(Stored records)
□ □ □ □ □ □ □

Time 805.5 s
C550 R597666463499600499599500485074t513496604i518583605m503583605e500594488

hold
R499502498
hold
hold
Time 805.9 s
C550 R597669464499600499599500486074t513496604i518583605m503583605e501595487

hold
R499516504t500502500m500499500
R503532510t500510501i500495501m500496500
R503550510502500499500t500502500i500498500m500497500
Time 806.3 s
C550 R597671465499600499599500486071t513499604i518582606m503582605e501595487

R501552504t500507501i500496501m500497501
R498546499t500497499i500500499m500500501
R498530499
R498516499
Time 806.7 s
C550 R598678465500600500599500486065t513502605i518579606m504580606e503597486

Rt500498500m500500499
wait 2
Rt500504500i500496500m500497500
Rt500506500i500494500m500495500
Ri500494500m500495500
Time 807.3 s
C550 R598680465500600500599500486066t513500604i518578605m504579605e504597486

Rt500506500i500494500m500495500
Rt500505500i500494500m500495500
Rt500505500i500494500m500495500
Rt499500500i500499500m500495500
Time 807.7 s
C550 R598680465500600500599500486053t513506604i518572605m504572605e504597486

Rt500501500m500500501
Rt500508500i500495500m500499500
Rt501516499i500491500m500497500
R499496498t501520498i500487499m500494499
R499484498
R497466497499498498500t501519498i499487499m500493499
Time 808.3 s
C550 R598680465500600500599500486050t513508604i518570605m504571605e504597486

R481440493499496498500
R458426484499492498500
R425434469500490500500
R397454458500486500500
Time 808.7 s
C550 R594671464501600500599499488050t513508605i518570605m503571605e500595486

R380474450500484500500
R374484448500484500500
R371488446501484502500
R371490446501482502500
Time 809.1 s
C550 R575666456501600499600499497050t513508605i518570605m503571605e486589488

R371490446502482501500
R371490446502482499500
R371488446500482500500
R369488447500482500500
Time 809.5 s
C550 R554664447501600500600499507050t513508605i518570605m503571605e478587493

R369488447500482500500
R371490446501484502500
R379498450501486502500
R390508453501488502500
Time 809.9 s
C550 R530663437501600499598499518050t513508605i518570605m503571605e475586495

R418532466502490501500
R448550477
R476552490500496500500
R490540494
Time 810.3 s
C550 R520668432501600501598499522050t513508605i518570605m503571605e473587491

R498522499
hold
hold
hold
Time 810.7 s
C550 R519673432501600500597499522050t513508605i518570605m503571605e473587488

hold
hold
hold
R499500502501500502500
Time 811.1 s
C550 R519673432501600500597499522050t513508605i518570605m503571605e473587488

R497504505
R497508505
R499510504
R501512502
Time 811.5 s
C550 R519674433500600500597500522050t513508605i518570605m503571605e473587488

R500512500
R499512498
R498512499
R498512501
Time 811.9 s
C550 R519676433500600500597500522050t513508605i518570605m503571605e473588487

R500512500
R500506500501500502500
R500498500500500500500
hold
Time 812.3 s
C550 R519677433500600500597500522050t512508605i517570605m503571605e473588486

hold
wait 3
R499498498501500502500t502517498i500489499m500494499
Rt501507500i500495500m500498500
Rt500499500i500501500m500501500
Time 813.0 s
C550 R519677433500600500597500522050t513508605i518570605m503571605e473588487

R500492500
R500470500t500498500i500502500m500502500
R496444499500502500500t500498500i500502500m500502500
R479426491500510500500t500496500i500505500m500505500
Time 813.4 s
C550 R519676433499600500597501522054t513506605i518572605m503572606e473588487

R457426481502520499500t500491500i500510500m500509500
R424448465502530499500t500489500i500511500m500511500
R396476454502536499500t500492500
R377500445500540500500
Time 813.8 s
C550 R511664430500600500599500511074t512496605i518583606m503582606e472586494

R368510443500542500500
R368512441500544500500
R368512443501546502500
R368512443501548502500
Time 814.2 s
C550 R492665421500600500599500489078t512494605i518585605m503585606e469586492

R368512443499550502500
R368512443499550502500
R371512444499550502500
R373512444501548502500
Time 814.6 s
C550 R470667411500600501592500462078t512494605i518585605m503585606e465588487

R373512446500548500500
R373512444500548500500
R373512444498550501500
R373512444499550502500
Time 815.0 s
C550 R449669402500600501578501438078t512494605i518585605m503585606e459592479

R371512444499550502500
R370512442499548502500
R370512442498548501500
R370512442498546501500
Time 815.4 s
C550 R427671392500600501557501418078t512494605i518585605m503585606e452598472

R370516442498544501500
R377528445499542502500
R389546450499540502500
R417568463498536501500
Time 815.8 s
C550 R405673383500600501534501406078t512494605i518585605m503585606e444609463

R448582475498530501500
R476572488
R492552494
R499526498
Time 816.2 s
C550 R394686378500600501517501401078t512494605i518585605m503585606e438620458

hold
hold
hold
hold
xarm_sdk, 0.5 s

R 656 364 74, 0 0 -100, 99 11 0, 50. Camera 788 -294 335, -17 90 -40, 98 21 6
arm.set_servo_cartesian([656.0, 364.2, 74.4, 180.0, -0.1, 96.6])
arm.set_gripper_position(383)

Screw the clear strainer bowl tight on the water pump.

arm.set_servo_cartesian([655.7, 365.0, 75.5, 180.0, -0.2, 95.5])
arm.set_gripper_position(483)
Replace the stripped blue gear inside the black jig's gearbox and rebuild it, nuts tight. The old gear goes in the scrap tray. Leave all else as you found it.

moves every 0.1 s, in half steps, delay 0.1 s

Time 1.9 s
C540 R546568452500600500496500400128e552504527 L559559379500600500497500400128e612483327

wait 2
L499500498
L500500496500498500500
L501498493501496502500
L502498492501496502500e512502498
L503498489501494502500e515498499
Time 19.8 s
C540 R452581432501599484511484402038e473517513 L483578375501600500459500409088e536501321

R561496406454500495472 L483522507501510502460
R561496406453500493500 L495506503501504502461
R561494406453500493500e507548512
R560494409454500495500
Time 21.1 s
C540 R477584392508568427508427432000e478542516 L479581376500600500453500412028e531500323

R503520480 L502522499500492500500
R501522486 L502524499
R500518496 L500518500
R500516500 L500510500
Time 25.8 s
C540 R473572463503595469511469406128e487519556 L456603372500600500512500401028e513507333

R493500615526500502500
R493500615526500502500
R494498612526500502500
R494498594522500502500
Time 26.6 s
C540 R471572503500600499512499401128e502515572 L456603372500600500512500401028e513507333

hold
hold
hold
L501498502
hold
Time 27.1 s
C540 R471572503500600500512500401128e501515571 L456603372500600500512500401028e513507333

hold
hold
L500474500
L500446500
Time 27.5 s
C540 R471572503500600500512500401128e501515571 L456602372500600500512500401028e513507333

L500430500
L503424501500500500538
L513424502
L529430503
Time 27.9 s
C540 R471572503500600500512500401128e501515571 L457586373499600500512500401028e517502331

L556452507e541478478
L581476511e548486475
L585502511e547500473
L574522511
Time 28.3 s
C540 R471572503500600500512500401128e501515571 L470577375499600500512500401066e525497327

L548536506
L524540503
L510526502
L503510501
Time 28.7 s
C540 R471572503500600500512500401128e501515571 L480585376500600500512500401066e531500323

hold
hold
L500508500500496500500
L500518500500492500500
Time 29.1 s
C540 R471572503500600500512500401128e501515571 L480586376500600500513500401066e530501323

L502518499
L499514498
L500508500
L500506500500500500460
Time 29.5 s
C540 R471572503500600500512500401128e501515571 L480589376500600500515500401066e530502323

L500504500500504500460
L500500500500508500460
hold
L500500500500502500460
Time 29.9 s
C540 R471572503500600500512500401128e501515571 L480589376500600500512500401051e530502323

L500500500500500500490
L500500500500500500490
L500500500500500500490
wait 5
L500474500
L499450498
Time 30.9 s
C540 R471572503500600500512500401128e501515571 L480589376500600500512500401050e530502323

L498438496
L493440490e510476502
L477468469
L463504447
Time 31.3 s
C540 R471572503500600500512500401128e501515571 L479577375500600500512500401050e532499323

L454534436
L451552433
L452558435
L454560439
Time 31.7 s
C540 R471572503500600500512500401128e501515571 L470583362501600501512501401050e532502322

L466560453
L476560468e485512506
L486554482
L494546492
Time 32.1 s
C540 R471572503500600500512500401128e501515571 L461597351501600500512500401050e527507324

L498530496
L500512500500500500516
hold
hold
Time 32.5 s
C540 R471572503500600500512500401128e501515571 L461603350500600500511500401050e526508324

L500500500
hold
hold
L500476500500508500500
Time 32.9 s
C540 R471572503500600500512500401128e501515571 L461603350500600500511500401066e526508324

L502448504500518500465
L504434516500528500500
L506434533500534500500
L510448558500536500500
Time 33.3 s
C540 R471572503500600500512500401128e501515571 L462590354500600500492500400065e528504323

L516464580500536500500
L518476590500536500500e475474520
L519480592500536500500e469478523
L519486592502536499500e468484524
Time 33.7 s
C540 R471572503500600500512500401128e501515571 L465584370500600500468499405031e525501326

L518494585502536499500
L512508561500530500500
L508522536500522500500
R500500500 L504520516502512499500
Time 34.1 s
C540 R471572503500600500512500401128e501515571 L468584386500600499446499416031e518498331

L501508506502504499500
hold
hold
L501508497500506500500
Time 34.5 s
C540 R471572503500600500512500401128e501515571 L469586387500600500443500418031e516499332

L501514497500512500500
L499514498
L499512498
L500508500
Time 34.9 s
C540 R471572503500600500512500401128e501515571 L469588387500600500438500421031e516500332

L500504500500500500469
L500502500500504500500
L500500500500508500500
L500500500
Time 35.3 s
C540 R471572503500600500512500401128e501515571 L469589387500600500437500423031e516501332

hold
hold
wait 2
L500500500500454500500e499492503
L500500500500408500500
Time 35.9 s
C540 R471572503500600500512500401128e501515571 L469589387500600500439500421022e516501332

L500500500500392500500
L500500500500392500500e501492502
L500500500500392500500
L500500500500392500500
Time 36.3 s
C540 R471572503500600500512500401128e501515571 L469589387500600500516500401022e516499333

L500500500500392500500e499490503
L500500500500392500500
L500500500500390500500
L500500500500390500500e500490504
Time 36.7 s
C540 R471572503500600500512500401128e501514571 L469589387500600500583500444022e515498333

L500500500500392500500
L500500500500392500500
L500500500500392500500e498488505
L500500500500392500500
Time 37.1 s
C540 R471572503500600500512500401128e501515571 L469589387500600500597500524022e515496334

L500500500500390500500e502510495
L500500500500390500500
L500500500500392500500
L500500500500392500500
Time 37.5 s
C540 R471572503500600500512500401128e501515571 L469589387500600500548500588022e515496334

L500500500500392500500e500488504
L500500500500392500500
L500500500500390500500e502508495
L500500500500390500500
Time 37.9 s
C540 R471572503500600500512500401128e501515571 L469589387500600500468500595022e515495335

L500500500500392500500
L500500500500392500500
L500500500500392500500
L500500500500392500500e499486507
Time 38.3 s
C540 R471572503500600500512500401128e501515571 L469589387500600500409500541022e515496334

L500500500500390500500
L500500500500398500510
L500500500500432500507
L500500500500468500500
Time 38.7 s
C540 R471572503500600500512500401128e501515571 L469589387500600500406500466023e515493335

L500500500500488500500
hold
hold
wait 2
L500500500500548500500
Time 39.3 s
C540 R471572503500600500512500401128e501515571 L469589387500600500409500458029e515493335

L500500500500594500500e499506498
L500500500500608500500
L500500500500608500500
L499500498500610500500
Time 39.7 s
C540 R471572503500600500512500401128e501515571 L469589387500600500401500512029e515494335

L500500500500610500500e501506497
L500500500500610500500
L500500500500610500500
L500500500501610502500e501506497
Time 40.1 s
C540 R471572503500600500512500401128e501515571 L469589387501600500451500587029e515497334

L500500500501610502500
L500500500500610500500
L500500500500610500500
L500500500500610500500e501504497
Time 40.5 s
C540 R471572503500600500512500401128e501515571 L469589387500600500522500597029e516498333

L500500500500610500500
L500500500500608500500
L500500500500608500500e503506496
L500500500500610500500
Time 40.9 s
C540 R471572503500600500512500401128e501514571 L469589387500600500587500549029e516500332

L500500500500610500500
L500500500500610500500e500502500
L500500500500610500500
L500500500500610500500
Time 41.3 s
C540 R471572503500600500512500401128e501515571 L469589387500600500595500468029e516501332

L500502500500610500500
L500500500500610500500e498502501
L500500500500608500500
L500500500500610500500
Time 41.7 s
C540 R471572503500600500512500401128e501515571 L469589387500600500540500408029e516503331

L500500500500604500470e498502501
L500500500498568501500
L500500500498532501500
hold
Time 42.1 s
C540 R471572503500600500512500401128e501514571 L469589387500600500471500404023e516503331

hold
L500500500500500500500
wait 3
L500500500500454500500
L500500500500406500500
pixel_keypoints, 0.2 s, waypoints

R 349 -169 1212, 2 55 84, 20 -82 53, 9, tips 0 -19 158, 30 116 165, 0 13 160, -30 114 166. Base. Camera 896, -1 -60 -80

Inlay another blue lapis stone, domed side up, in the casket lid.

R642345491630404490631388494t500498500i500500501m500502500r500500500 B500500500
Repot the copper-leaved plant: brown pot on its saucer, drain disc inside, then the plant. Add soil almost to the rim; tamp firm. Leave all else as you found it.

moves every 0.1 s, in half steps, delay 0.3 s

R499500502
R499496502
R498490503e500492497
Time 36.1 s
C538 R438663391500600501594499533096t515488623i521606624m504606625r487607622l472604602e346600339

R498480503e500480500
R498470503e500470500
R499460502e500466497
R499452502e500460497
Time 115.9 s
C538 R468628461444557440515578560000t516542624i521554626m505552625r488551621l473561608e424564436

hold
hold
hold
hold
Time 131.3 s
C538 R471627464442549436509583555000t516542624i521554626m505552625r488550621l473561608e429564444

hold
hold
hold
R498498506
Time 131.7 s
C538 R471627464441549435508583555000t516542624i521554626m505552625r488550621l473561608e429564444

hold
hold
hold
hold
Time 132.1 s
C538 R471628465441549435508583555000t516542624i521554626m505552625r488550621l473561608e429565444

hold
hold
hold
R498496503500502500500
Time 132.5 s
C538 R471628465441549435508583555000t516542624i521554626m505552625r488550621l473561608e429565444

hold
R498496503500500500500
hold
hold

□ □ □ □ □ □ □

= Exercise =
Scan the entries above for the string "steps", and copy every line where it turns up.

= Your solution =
moves every 0.1 s, in half steps, delay 0.1 s
moves every 0.1 s, in half steps, delay 0.3 s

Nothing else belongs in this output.